Sus defensores dirán que en estos 46 años la situación del país se ha transformado de forma radical; que no es posible comparar el régimen autoritario -o dictatorial- de Díaz Ordaz con nuestra reluciente democracia; o que los jóvenes de entonces nunca buscaron incordiar a los ciudadanos, a diferencia de los bloqueos realizados a últimas fechas, en especial el plantón de los seguidores de López Obrador en Reforma en 2006 y de la CNTE en 2013.

Quienes así argumentan olvidan que, si hoy disfrutamos de una democracia -por imperfecta que ésta sea-, es gracias a la lucha continuada de miles de activistas y ciudadanos que, siguiendo el ejemplo iniciado ese 27 de agosto de 1968, se han atrevido a desafiar a la autoridad y a arrebatarle el espacio público, hasta entonces su coto exclusivo. Lo peor que puede hacer una democracia es renegar de sus orígenes y, con el insidioso argumento de salvaguardar los derechos de terceros y proteger las buenas costumbres -es increíble la desmemoria de los legisladores al usar estas palabras-, limitar el derecho de manifestación y fijar sanciones a partir de criterios subjetivos.

  Las marchas y plantones son síntomas naturales del descontento democrático. Si generan incomodidad entre los ciudadanos, es que de eso se trata: de hacer visibles causas que de otro modo se mantendrían en la oscuridad. Por supuesto que la ley -la ley penal- debe castigar a los provocadores y a quienes cometan cualquier delito, pero ello no debe conducirnos a acotar los derechos de los manifestantes, incluido el derecho a insultar a los políticos. Imposible negar las molestias que los habitantes de la ciudad de México hemos sufrido, pero utilizar el legítimo encono de los afectados para restarle toda visibilidad a la protesta -y mantener a los manifestantes bajo amenaza- significa un severo retroceso.   
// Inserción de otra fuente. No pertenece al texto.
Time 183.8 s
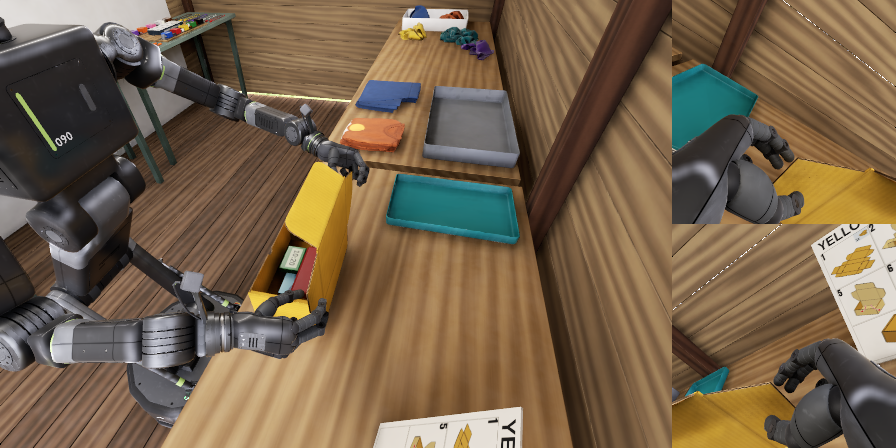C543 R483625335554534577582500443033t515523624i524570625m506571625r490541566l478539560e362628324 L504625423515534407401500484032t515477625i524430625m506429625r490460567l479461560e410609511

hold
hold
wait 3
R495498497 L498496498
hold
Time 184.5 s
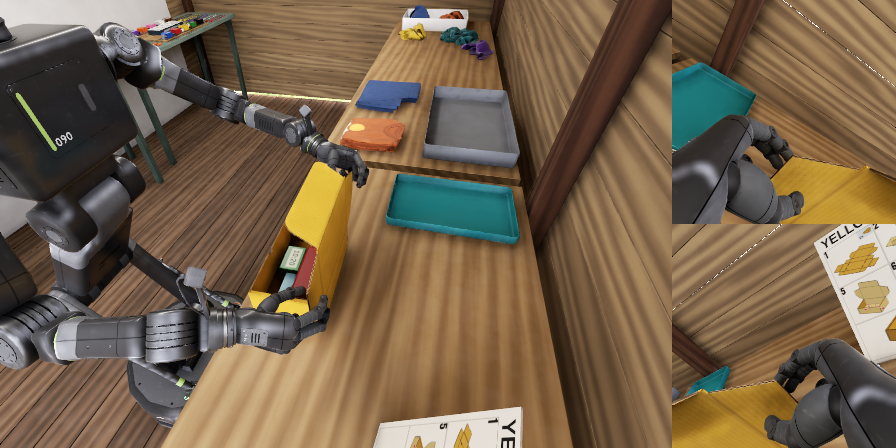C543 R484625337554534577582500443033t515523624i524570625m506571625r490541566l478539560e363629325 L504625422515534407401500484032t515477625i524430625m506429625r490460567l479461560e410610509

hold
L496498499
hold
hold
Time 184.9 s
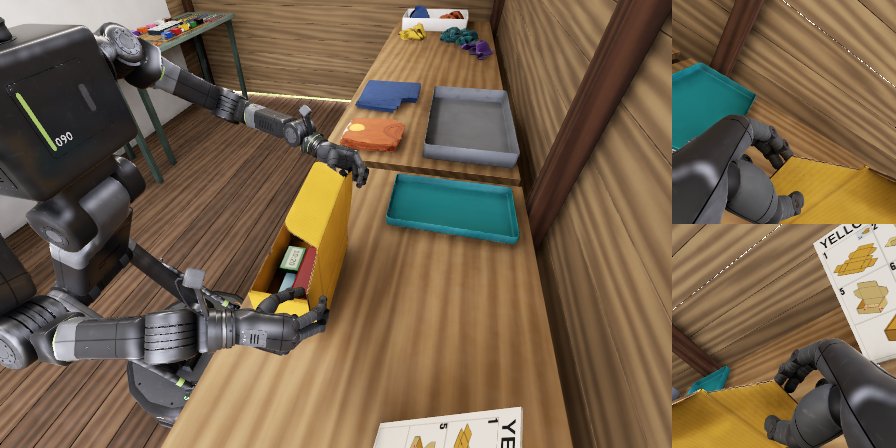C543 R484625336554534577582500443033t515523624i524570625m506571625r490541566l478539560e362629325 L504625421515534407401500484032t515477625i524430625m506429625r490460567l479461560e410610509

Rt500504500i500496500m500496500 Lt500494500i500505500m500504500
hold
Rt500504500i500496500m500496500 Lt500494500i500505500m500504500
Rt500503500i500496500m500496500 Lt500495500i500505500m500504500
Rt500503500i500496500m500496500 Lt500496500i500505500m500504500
Igual que en 1968, nos corresponde salvaguardar el derecho a la disidencia. Ello no significa comulgar con las causas de los otros ni rendirnos ante quienes sólo buscan la violencia, sino estar dispuestos a padecer un embotellamiento sabiendo que, en caso necesario, podremos ocupar el espacio público en cualquier momento para protestar contra la autoridad o incluso, insisto, para insultarla.

 

Twitter: @jvolpi

 

[Publicado el 22/12/2013 a las 21:20]

[Etiquetas: Ley de Marchas DF; Ley Antiprotesta]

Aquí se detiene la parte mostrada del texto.